Cook up a succulent bowlful of soy-glazed aubergine to serve with sticky sushi rice, vegetable slaw and an umami-rich, Japanese-style dressing. Oishii (delicious)!

35 mins
598kcal
Japanese
Soy-Glazed Aubergine With Japanese-Style Slaw
4.5

Ingredients for 2 people

Cooking for 3? 1 and a half for each ingredient Cooking for 4? Double each ingredient

Mayonnaise (25ml)
Mayonnaise (25ml)
Aubergine
Aubergine
Sugar snap peas (80g)
Sugar snap peas (80g)
Garlic clove
Garlic clove
Soy sauce (30ml)
Soy sauce (30ml)
Apple
Apple
Tahini (15g)
Tahini (15g)
Cornflour (1tsp)
Cornflour (1tsp)
Sushi rice (150g)
Sushi rice (150g)
Rice vinegar (15ml)
Rice vinegar (15ml)
Carrot x2
Carrot x2
Red chilli
Red chilli
Pak choi (200g)
Pak choi (200g)
Honey (25g)
Honey (25g)

You'll also need

Pepper, Salt, Vegetable oil, Water (or dietary alternatives)

Cooking instructions

Instructions for 2 [for 3] [for 4] portion recipe.

1.

Preheat the oven to 200°C/ 180°C (fan)/ gas 6

Rinse your sushi rice in a sieve under cold water for 30 secs (use your hands to really wash the grains!), then set aside to drain fully

Add the drained rice with 200ml [300ml] [400ml] cold water to a pot with a lid and bring to the boil over a high heat

Step 1
2.

Once the rice is boiling, reduce the heat to low until very gently bubbling and cook, covered, for 15 min

After 15 min, remove the pot from the heat and keep covered for a further 10 min before serving – this is your sticky rice

Tip: Don't peek! Keep the lid on the whole time for fluffy and sticky rice!

Step 2
3.

While the rice is cooking, combine your cornflour with your soy sauce and honey in a bowl – this is your soy sauce glaze

Slice your red chilli[es] finely

Chop off and discard the roots from your pak choi, separate the leaves and give them a wash, then pat dry with kitchen paper

Step 3
4.

Cut your aubergine[s] in half lengthways, then score the flesh in a criss-cross pattern, taking care not to cut through to the skin

Transfer the scored aubergine to a tin foil-lined baking tray (or two!) then drizzle with vegetable oil and half of the soy sauce glaze (save the rest for later!)

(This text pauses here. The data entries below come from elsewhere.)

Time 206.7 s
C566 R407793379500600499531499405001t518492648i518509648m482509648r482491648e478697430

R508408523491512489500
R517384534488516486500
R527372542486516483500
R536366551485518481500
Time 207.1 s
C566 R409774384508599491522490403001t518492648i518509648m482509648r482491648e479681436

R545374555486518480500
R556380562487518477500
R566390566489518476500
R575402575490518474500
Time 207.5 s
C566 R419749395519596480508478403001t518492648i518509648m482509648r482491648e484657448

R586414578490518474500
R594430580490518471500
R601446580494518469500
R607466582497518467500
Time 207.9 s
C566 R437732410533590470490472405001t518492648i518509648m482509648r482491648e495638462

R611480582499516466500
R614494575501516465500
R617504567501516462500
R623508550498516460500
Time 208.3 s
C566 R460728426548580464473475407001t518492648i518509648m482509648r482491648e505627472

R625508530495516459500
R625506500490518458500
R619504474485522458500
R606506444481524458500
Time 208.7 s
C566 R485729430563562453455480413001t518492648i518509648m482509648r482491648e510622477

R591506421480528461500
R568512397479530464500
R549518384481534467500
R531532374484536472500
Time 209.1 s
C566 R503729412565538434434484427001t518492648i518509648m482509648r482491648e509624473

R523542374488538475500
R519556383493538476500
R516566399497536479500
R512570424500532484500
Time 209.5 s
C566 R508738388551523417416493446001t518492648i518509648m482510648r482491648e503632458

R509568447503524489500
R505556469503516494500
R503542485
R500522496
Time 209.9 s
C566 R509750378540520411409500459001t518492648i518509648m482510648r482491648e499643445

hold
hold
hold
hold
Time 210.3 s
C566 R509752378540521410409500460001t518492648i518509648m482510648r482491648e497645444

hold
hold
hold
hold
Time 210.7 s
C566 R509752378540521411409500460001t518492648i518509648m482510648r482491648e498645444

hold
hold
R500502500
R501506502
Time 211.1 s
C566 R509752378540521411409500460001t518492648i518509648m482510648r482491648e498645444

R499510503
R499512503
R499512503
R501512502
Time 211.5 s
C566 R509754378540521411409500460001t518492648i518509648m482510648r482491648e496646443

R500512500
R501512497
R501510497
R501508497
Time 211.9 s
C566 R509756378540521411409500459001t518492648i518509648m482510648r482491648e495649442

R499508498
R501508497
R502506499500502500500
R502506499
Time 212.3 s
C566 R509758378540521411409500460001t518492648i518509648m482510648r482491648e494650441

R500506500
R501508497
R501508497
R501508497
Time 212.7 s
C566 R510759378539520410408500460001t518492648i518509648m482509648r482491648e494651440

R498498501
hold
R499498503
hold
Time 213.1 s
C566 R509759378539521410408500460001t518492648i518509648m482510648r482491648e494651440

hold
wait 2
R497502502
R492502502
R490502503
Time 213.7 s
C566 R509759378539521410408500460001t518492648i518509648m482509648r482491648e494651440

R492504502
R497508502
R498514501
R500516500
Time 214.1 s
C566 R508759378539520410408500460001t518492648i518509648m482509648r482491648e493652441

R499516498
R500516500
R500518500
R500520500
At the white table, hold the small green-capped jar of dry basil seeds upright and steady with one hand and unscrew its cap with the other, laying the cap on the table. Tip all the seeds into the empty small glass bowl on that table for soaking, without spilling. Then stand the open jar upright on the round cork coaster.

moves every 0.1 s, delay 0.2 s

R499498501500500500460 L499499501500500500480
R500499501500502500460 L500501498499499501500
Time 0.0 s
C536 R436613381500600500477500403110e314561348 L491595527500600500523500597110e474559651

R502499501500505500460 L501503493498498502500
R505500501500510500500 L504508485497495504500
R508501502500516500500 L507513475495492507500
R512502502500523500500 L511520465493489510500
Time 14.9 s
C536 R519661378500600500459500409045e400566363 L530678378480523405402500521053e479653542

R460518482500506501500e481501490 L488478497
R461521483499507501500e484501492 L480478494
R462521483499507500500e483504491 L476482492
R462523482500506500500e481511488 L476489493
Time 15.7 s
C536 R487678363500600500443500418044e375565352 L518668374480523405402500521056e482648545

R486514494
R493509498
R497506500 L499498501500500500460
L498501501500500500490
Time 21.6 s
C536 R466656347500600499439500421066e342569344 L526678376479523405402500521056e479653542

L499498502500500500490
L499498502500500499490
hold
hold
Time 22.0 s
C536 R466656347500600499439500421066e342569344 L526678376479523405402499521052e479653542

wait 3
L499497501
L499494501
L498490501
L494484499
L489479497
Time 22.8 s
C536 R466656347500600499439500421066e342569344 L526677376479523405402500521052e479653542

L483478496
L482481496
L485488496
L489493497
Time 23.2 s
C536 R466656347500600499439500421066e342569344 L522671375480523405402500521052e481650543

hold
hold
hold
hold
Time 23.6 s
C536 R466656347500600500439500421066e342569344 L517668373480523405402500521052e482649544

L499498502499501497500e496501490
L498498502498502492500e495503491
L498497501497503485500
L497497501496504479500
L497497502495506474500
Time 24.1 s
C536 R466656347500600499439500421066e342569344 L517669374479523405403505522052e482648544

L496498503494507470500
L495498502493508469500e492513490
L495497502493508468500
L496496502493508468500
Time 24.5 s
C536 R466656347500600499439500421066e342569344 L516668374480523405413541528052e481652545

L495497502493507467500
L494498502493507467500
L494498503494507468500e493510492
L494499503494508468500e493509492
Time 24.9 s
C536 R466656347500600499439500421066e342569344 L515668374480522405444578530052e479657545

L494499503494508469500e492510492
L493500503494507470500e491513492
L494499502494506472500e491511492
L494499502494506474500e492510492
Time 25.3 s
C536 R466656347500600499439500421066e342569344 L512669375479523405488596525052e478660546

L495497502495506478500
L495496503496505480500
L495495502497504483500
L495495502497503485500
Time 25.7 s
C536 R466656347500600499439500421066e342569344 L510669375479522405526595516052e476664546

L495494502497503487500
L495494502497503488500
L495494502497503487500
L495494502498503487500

Put the tray[s] in the oven for 25-30 min or until the aubergine is tender – this is your soy-glazed aubergine

Step 4
5.

Meanwhile, peel and finely chop (or grate) your garlic

Combine the chopped garlic (not a fan of raw garlic? Just add a little!), tahini, mayo and rice vinegar in a large bowl

Season with salt and pepper – this is your Japanese-style dressing

Step 5
6.

Top, tail, peel and grate your carrot[s]

Slice your apple[s] finely, then chop into matchsticks (discard the core!)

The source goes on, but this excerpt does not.